Dimanche 20 Septembre 2015 : Castronuño > Toro - 21,5 km

 


    Le Poète

    Le lit des choses est grand ouvert. Je me suis endormi, pensant que c'était trop beau
    et que la terre s'échapperait. Je craignais tout des ventilations absurdes d'une nuit en colère.
    Les matins me fustigeaient. Je vivais crédu­lement. Sourcier infatigable, je cherchais l'Orifice originel, premier ouvrage par où passer la tête et crier au Soleil. J'ai trouvé! Je confectionne sur mesure une amoureuse. (En vérité, elle m'est venue d'une ville rêvée posée sur de grands boutons-d'or.) 

    Les peu­pliers s'organisent. Les rossignols composent. Il me souvient que l'ivresse nous emporta dans
    un vivant exercice : le mariage. Elle était si naturelle sous sa robe. Je fus sensible aux courbes aux
    frémissements particuliers aux aspérités inattendues de sa chair, à la marée montante ou descendante
    des muscles, à la dentelle des phrases ajourées de soupirs, à ses lianes ses diadèmes ses chevelures
    ses crépuscules d'Eve naissante, à la sagesse et à la déchirure de ses bords. 

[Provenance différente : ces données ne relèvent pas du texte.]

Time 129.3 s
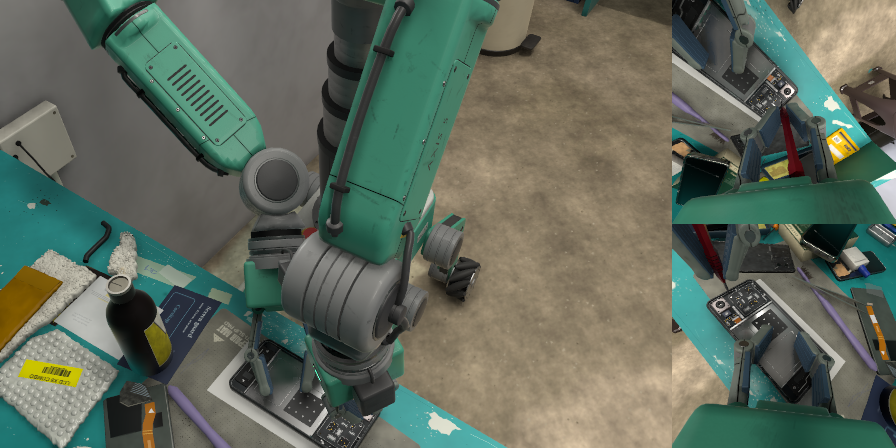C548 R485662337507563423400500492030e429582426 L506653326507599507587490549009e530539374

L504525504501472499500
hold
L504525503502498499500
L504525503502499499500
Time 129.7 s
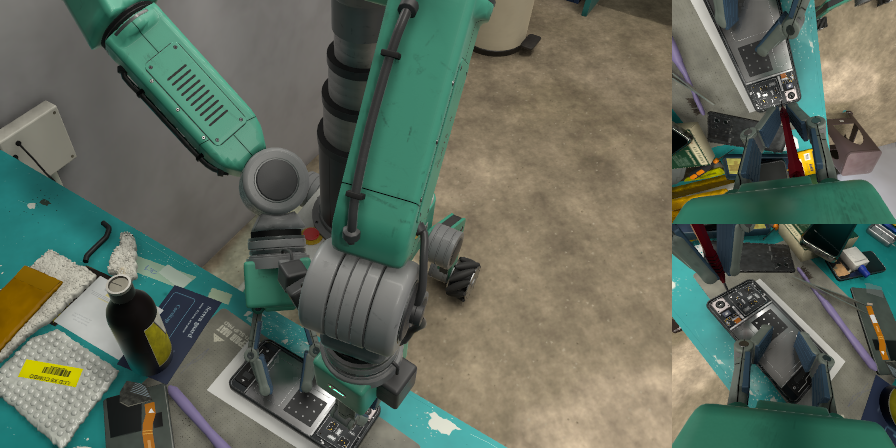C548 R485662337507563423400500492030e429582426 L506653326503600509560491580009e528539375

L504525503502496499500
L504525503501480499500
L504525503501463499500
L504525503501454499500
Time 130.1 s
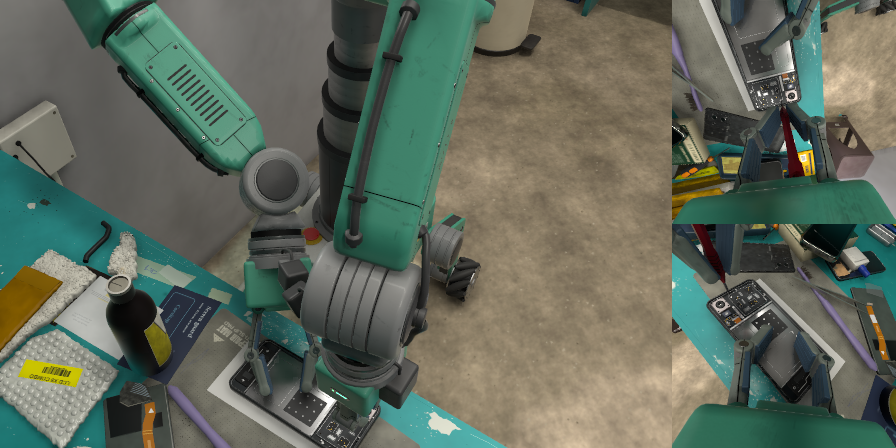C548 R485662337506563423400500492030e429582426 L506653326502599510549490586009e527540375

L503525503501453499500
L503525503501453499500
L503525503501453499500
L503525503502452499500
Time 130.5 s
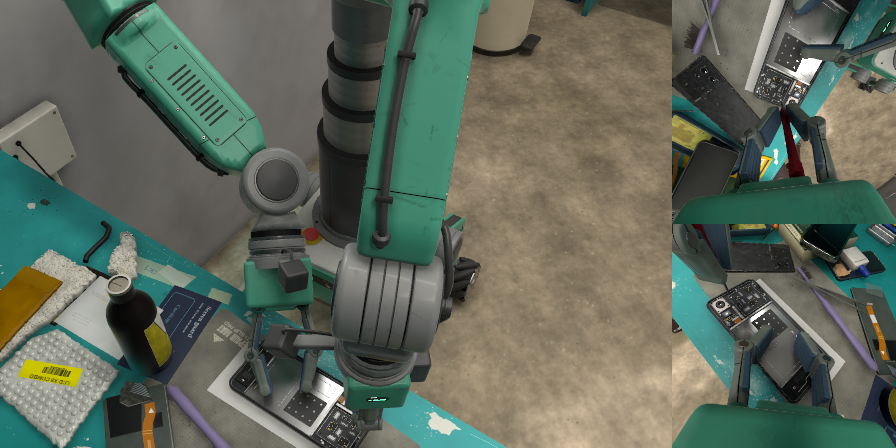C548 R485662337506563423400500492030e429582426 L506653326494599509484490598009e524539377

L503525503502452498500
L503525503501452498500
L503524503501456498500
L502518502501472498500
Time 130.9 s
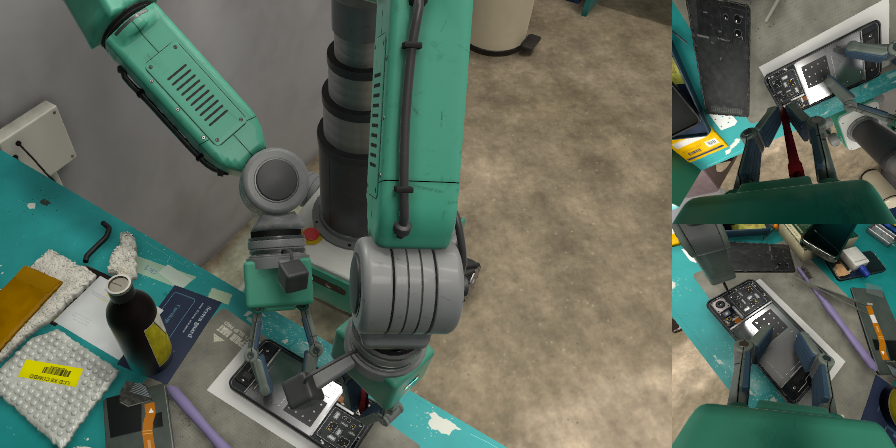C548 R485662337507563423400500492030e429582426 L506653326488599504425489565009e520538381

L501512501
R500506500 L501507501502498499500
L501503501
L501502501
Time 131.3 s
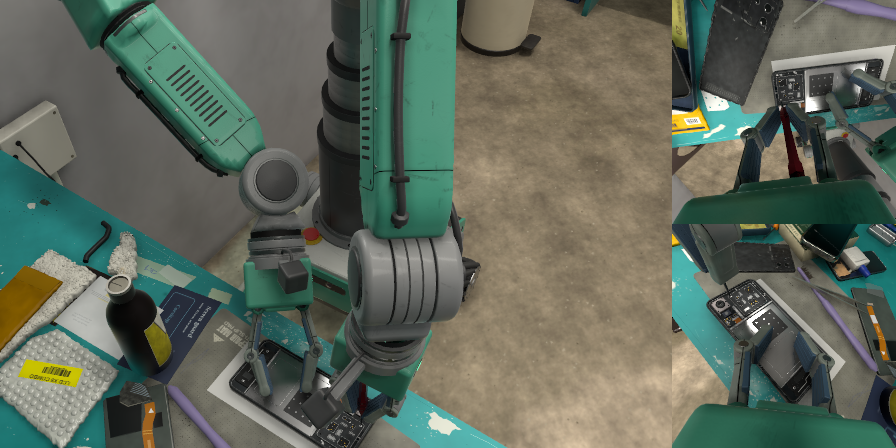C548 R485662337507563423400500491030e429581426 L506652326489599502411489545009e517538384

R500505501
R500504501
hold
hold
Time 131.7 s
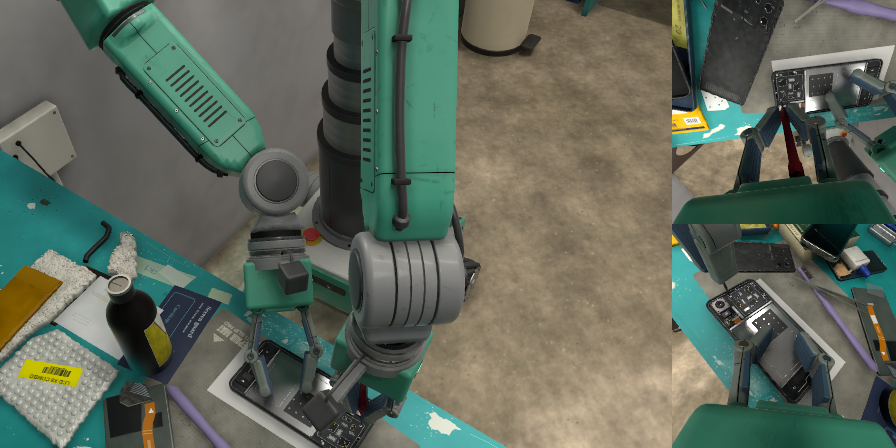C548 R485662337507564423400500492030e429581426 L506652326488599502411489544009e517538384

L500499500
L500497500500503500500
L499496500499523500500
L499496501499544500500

    Elle me parla comme à un bouclier. J'avais autorité pour prendre sa défense. Pieds nus sur le fil blanc
    du rêve, nous courions après nos vêtements en allés. Jamais funambules ne furent si heureux de se
    rejoindre. Et je m'éveille, à l'unisson des terrasses où nos corps à bien menèrent leur cure. Désormais
    l'invention demeure. Ma femme sera mon paysage sen­suel, le diorama de mon âme. Le monde s'est
    embelli. J'aspire littéralement l'avenir. La clarté du jour m'assiste. Je grimpe à l'échelle de corde de
    l'enthousiasme. 

    O c'est plus que jamais l'heure des diamants érectiles ! Les alentours se métamorphosent.
    De coutume le coeur de la biche ne boule pas ainsi, l'eau a moins de charme, les oiseaux ne tombent
    pas si verticalement sur le ciel, l'air n'offre pas sa charpente avec autant de pompe ou de vigueur.
    Je vois enfin le plus beau frisson de l'arbre. Et le silence a trop vite plongé son glaive dans la pierre
    pour que je ne devine rien : Tu es là.

    Henri Pichette
    In, «
    Les Epiphanies »




Matin magique sur le Rio Duero


...

Avec cette brume que le soleil levant va dissiper...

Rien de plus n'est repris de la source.